At Kisimani along the Mombasa-Malindi highway, is Freretown settlement, which was established for freed slaves. It is named after Sir Bartle Frere, who played a significant role in ending the trade.
People in Freretown have no tribe; they are all called Freretowners, the descendants of freed slaves. At Kengelini within the area is a huge bell symbolising bells that were rung to warn people whenever Arab slave ships were sighted.
This huge bell was one of those that were rung whenever slave ships approached. Photos: 0mondi 0nyango. /standard
The National Museums of Kenya has since fenced off the bell and declared the site a protected national monument.
Kengeleni church built in 1875 is also another reminder of slave trade. Freed slaves from Nyasaland (now Malawi), Southern Rhodesia (Zambia), Northern Rhodesia (Zimbabwe) and (Southern Tanganyika) Tanzania worshipped here.
Among the descendants include radio personality Leonard Mambo Mbotela and his uncle Walter Mbotela, the late Francis Khamisi father of former Bahari MP Joe Khamisi, Mombasa deputy mayor John Mcharo and Bango music maestro Joseph Ngala.
When the Freretown population increased, the Church Missionary Society built a makeshift school where the freed slaves were taught languages. By the time Dr Johann Ludwig Krapf arrived at the Coast in 1844, plans to build a church had been worked out. The first church was built at Rabai in 1887 instead of Freetown and was known as St Paul’s Church.
Originally, Freetown sat on 600 acres of land between Kengeleni, Mkomani, Nyali and Junda in Mishomoroni. However, in 1830, there was a disagreement between the missionaries and the freed slaves, which resulted in the sale of the land to a company called Nyali.

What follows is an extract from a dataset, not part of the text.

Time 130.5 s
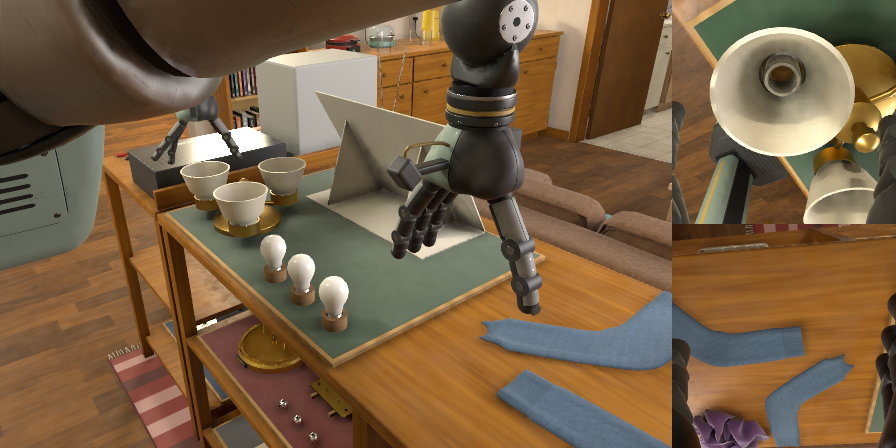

The descendants of freed slaves were later resettled on 50 acres at the new Freretown in Kisimani. The British Government used to give the community 40 pounds per month for the maintenance of Freretown but the grant was stopped after Kenya gained independence.
Tribalism does not exist in this neighbourhood where almost everybody took advantage of the missionary schools to acquire education. Just like the rest of the Coastal people, Freretowners are proud but are well aware of their unique identity despite intermarrying with others.
The Kenyan coast was a vital transit point for slaves who were captured further inland due to its proximity to the main market in Zanzibar.
But Arab slave traders established a smuggling port to the South of Mombasa, in an area now known as Shimoni, meaning a hole in Kiswahili.